Above the KAGRA location in the Kamioka Mine in Japan is a KAGRA prototype called the Cryogenic Laser Interferometer Observatory (CLIO) [14]. CLIO has two 100 m arms, each of which includes a Fabry–Perot cavity. Each of these cavities is formed from two sapphire mirrors, each of which weighs 2 kg; the mirrors are cooled down to 20 K. The most important milestones that have been achieved at CLIO to date are the measurement of the thermal noise of the suspension [15] and the experimental demonstration of the thermal noise reduction by cooling [16].

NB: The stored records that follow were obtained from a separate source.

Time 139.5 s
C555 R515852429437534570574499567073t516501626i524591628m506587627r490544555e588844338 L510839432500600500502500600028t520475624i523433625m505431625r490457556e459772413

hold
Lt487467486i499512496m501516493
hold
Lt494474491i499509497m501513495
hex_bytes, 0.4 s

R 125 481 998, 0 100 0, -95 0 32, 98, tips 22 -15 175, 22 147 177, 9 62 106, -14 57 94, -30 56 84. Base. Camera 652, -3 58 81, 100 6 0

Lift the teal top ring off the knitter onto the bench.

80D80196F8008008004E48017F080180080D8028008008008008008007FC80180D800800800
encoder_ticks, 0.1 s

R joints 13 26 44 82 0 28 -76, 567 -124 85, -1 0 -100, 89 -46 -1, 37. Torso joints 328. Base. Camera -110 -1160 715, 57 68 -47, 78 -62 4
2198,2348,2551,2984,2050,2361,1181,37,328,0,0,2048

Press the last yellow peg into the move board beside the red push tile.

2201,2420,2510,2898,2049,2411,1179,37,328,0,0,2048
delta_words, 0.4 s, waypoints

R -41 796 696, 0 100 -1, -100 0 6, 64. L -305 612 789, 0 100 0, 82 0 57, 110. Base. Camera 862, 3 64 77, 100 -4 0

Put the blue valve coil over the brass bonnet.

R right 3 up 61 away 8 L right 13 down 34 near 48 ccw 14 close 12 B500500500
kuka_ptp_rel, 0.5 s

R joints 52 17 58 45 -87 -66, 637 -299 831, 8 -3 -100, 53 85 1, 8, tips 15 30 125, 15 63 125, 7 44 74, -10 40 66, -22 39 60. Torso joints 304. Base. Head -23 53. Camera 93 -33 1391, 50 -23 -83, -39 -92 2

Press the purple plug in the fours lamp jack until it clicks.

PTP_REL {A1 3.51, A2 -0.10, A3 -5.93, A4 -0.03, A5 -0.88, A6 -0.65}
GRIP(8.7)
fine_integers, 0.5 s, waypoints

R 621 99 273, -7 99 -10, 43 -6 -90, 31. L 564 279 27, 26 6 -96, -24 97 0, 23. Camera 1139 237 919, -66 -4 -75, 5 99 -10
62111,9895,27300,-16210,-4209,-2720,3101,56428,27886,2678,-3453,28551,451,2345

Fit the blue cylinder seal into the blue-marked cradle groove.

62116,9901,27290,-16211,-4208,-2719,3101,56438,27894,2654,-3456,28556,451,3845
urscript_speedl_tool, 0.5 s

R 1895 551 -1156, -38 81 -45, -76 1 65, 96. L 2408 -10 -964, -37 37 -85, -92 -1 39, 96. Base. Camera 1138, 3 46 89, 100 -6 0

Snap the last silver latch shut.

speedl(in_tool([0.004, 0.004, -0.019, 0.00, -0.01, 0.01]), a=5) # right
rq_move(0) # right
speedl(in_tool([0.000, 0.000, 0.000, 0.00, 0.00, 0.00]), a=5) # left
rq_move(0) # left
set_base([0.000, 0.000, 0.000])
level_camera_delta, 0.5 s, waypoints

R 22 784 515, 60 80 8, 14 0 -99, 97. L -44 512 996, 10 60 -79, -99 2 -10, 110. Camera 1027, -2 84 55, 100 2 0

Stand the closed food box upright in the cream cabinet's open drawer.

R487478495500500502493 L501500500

Currently, the KAGRA project is undergoing the construction of a Fabry–Perot Michelson interferometer with an arm length of 3 km. The mirror will be suspended at the lowest part of the suspension system, which will be made of multi-stage pendulums [17] because the mirror must be a free test mass and thus must be isolated from seismic vibrations. The mirror and the lower part of the suspension system (payload) will be cooled down. KAGRA is intended to achieve a sensitivity that is several orders of magnitude better than that of CLIO by using a longer arm length (3 km), larger mirrors (each mass is 23 kg), a larger seismic attenuation system (SAS), and higher laser power. Because of the larger suspension, one of the issues is that the needed cooling time will be longer [18], as described in section 3.3. Because of the higher laser power (KAGRA: 800 W, CLIO: 0.5 W, where both powers are at the interferometer beam splitter), heat will be absorbed by each mirror at a rate of 1 W (as described in section 3.1) in KAGRA while the corresponding value is on the order of 100 mW in CLIO. In addition, the heat load from scattered light (described in section 3.1) in KAGRA is expected to be larger than that of CLIO.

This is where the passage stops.